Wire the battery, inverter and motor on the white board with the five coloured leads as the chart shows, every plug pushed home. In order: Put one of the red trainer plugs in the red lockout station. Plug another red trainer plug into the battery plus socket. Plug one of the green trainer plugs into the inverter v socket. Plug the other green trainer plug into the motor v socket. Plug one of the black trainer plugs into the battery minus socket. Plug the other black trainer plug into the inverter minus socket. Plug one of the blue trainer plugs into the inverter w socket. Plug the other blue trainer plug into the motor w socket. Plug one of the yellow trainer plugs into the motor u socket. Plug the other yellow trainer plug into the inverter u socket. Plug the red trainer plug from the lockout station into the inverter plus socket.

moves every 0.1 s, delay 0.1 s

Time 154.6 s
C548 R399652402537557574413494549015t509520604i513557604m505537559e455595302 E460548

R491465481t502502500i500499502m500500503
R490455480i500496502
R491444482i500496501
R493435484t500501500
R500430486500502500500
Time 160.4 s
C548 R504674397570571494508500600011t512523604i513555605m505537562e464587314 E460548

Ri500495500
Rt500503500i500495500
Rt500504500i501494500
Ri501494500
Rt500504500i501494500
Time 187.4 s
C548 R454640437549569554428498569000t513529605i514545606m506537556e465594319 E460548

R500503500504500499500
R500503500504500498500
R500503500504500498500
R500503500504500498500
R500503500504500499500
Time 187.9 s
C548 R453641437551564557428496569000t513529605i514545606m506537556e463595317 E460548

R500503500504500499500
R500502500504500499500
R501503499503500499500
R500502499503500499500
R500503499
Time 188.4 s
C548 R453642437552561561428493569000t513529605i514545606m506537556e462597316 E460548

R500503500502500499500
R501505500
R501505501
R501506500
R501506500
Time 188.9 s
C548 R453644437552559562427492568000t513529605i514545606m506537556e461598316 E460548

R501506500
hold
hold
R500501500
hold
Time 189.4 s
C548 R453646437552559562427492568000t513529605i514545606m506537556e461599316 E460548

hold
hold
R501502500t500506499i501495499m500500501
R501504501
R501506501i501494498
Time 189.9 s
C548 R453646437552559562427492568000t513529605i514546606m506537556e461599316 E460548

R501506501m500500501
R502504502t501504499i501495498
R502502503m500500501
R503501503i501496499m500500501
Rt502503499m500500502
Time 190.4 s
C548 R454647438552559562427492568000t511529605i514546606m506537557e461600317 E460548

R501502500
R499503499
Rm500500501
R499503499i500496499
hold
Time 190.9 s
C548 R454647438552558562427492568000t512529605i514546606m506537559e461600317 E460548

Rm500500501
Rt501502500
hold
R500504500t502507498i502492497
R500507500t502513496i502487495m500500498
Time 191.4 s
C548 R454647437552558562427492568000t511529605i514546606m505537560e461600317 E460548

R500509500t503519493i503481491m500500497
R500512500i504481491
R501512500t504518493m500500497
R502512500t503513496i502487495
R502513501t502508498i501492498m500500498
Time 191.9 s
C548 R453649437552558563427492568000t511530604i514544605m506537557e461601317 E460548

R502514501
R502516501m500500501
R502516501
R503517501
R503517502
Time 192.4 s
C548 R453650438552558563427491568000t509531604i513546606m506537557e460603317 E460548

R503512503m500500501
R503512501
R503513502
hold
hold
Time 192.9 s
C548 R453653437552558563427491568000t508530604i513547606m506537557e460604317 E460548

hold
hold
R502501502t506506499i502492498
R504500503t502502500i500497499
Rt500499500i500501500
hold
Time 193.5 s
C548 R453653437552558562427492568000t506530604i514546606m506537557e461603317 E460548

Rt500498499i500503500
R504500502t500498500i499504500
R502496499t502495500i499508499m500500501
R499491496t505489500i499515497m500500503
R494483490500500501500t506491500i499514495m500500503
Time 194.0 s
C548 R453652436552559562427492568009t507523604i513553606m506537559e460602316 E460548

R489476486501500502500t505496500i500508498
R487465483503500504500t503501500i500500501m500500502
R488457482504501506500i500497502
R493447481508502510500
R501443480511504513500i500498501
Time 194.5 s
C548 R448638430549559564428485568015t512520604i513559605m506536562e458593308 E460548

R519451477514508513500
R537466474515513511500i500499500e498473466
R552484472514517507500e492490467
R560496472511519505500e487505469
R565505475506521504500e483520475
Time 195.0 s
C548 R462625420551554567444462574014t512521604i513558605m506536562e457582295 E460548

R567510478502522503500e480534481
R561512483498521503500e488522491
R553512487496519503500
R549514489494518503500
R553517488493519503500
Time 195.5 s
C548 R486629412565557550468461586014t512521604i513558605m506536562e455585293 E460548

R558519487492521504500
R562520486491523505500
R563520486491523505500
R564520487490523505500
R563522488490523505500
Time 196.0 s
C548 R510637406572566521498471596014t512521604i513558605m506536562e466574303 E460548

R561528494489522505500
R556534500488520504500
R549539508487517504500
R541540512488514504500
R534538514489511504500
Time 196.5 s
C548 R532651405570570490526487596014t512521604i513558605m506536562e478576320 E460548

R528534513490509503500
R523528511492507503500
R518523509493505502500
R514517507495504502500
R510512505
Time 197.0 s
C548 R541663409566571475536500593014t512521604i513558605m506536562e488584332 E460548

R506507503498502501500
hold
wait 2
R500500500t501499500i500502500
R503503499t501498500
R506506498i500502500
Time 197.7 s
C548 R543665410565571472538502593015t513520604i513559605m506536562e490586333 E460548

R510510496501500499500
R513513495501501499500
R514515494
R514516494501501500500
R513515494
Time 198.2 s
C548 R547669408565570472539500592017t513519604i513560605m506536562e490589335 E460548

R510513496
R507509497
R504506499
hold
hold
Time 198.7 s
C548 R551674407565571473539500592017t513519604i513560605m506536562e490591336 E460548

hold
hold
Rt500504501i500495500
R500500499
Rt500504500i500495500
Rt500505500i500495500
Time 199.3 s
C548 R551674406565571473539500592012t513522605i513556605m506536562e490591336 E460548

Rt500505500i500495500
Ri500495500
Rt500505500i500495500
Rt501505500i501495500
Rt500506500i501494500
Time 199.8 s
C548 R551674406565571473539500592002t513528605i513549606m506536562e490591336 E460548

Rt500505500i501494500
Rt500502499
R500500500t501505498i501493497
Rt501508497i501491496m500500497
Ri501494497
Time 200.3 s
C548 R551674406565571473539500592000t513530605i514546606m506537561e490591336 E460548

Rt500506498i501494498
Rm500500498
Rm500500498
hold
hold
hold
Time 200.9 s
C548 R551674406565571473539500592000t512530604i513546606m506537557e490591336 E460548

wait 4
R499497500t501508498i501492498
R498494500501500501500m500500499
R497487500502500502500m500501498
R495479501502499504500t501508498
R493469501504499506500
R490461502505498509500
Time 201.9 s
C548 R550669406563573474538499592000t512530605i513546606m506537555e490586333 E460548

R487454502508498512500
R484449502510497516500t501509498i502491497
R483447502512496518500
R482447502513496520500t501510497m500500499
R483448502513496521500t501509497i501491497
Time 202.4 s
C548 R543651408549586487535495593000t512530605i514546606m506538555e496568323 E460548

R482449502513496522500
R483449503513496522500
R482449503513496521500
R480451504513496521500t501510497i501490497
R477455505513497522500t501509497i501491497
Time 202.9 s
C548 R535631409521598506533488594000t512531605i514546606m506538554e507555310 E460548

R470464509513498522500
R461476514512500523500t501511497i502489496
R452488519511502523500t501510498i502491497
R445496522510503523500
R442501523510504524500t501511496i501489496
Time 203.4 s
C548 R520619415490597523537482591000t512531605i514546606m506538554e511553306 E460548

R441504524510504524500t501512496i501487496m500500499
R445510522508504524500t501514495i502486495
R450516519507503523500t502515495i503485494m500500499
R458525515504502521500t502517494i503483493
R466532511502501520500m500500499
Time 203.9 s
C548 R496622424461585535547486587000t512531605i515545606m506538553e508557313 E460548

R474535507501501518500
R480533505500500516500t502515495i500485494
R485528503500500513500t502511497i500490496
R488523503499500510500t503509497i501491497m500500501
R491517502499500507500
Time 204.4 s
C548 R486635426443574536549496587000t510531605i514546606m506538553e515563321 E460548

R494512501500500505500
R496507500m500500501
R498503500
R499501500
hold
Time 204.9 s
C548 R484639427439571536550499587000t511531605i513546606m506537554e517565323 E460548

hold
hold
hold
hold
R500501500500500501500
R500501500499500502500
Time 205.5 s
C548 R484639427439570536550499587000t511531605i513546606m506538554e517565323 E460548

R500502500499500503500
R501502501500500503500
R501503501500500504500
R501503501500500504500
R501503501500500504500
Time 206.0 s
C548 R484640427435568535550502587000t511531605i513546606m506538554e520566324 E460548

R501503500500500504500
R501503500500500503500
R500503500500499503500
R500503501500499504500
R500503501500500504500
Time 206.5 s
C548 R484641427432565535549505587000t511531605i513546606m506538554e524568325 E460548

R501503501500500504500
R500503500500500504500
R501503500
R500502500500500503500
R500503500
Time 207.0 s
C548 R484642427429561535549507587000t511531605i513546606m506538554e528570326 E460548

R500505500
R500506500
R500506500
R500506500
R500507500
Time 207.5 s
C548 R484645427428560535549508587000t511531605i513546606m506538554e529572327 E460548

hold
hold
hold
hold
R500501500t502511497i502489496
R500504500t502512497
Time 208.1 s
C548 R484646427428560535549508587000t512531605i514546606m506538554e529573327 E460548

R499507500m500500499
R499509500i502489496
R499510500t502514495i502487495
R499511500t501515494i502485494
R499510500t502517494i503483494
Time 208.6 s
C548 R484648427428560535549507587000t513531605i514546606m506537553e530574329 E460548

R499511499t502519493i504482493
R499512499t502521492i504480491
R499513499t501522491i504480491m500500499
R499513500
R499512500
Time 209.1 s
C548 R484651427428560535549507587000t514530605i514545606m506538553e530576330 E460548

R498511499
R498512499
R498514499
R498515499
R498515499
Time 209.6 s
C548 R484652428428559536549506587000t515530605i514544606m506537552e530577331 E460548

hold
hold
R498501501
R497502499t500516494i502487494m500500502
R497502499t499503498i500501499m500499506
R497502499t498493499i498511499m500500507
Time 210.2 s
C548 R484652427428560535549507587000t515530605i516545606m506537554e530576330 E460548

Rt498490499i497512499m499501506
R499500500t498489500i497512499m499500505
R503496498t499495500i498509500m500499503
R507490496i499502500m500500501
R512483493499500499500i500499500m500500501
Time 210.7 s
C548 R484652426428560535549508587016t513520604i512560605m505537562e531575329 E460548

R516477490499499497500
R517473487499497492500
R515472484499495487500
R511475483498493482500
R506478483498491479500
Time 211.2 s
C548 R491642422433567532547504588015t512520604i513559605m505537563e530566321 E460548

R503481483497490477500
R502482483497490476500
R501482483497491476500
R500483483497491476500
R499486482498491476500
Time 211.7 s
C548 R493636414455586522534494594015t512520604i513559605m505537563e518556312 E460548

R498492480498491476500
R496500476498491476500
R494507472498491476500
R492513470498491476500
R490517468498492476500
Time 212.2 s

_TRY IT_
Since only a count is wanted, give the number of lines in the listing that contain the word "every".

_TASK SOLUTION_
2